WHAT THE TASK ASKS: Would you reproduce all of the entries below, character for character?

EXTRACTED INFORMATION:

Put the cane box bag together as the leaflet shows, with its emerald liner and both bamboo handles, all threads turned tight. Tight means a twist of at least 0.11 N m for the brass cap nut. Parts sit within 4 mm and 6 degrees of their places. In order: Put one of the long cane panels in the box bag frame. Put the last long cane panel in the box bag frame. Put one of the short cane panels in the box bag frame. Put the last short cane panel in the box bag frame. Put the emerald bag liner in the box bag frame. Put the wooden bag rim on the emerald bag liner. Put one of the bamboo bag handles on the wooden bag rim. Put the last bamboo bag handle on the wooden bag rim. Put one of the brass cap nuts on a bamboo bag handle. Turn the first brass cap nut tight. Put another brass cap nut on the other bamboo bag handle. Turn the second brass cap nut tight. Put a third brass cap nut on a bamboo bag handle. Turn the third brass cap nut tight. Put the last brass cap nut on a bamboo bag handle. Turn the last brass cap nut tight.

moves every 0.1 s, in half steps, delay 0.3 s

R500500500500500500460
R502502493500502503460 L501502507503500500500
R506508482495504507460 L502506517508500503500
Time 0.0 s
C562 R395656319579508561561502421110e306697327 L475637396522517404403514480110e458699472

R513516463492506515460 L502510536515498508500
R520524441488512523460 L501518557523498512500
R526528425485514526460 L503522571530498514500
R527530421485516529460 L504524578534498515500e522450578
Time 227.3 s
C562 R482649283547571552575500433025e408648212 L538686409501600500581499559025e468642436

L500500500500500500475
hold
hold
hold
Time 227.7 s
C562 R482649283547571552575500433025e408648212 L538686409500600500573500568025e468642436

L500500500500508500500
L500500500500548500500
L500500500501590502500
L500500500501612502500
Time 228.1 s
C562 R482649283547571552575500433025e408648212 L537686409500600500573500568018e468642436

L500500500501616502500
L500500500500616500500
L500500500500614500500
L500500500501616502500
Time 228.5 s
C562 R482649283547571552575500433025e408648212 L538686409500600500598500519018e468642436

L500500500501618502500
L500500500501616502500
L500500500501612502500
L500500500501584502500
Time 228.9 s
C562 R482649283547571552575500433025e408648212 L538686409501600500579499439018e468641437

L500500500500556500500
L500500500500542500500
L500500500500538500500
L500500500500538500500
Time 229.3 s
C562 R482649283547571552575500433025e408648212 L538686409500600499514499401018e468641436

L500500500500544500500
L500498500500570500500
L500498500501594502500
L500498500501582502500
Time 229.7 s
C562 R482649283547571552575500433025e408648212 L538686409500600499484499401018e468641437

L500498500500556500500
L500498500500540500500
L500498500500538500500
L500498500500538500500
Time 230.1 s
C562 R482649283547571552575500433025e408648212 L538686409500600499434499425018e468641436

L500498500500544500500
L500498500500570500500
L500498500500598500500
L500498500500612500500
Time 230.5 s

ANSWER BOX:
Put the cane box bag together as the leaflet shows, with its emerald liner and both bamboo handles, all threads turned tight. Tight means a twist of at least 0.11 N m for the brass cap nut. Parts sit within 4 mm and 6 degrees of their places. In order: Put one of the long cane panels in the box bag frame. Put the last long cane panel in the box bag frame. Put one of the short cane panels in the box bag frame. Put the last short cane panel in the box bag frame. Put the emerald bag liner in the box bag frame. Put the wooden bag rim on the emerald bag liner. Put one of the bamboo bag handles on the wooden bag rim. Put the last bamboo bag handle on the wooden bag rim. Put one of the brass cap nuts on a bamboo bag handle. Turn the first brass cap nut tight. Put another brass cap nut on the other bamboo bag handle. Turn the second brass cap nut tight. Put a third brass cap nut on a bamboo bag handle. Turn the third brass cap nut tight. Put the last brass cap nut on a bamboo bag handle. Turn the last brass cap nut tight.

moves every 0.1 s, in half steps, delay 0.3 s

R500500500500500500460
R502502493500502503460 L501502507503500500500
R506508482495504507460 L502506517508500503500
Time 0.0 s
C562 R395656319579508561561502421110e306697327 L475637396522517404403514480110e458699472

R513516463492506515460 L502510536515498508500
R520524441488512523460 L501518557523498512500
R526528425485514526460 L503522571530498514500
R527530421485516529460 L504524578534498515500e522450578
Time 227.3 s
C562 R482649283547571552575500433025e408648212 L538686409501600500581499559025e468642436

L500500500500500500475
hold
hold
hold
Time 227.7 s
C562 R482649283547571552575500433025e408648212 L538686409500600500573500568025e468642436

L500500500500508500500
L500500500500548500500
L500500500501590502500
L500500500501612502500
Time 228.1 s
C562 R482649283547571552575500433025e408648212 L537686409500600500573500568018e468642436

L500500500501616502500
L500500500500616500500
L500500500500614500500
L500500500501616502500
Time 228.5 s
C562 R482649283547571552575500433025e408648212 L538686409500600500598500519018e468642436

L500500500501618502500
L500500500501616502500
L500500500501612502500
L500500500501584502500
Time 228.9 s
C562 R482649283547571552575500433025e408648212 L538686409501600500579499439018e468641437

L500500500500556500500
L500500500500542500500
L500500500500538500500
L500500500500538500500
Time 229.3 s
C562 R482649283547571552575500433025e408648212 L538686409500600499514499401018e468641436

L500500500500544500500
L500498500500570500500
L500498500501594502500
L500498500501582502500
Time 229.7 s
C562 R482649283547571552575500433025e408648212 L538686409500600499484499401018e468641437

L500498500500556500500
L500498500500540500500
L500498500500538500500
L500498500500538500500
Time 230.1 s
C562 R482649283547571552575500433025e408648212 L538686409500600499434499425018e468641436

L500498500500544500500
L500498500500570500500
L500498500500598500500
L500498500500612500500
Time 230.5 s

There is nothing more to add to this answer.